Deuxièmement, et surtout, je ne comprends même pas comment on peut prétendre se servir de cela pour justifier le fait qu’il n’y a pas d’éternel féminin. Le fait qu’il n’y ait visiblement aucun rapport entre les deux problèmes est en soi un indice sérieux du fait qu’à un moment ou à un autre, mon interlocuteur est probablement en train de jouer sur les mots. Car à l’échelle qui nous intéresse, c’est-à-dire l’échelle sociale, l’échelle à laquelle nous pouvons observer les choses, le changement et l’inertie sont des abstractions. Ce sont des catégories de la pensée qui permettent de penser le rapport entre une chose à un moment A et une chose à un moment B. On appelle « inertie » ce par quoi ces choses sont identiques et « changement » ce par quoi elles diffèrent. Sylvestre Jaffard affirme que le « changement » est une propriété ontologique des choses. Je veux bien, mais ça ne nous mènera pas loin, et en particulier cela n’est certainement pas un motif suffisant pour exclure que l’ « inertie » puisse être, bien souvent, une catégorie qui permette de penser correctement le réel. C’est en ce sens que, non, il n’y a pas « que » du changement. En affirmant le contraire, Jaffard passe de l’idée d’un « changement » ontologique (le changement est un fait du monde, et même le seul fait du monde) à l’idée d’un « changement » épistémologique (le changement est la seule manière de penser le monde, donc on ne peut rien envisager sous l’angle de l’inertie).
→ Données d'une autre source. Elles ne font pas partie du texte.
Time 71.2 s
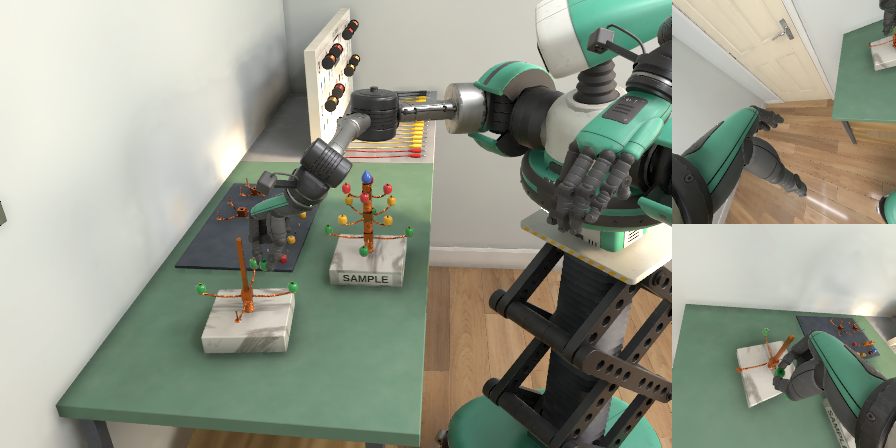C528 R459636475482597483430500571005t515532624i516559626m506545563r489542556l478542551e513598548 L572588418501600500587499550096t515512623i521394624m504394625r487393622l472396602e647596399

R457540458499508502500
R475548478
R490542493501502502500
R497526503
Pour reformuler cela autrement : dire qu’il y a du changement et de l’inertie, cela ne veut pas dire que je puisse classer les objets du réel en distinguant ceux qui changent et ceux qui sont inertes. De même, si je dis qu’il y a, dans le réel, de l’unité et de la pluralité, cela ne veut pas dire qu’il y a des objets qui sont uns et des objets qui sont pluriels : tout objet est l’un et l’autre, et peut être considéré sous un aspect ou sous un autre. Et on ne peut pas non plus évacuer la question en disant qu’il n’y a que de la pluralité sous prétexte que tout objet est fait d’une pluralité d’atomes, et que tout atome est fait d’une pluralité de protons, neutrons et électrons, etc. : de fait, quand je vois un livre, le livre m’apparaît dans son unité de livre, et c’est une manière de le considérer qui est, en général, bien plus logique et bien plus productive à tout point de vue que de le considérer comme une collection de signes typographiques ou comme un assemblage d’atomes.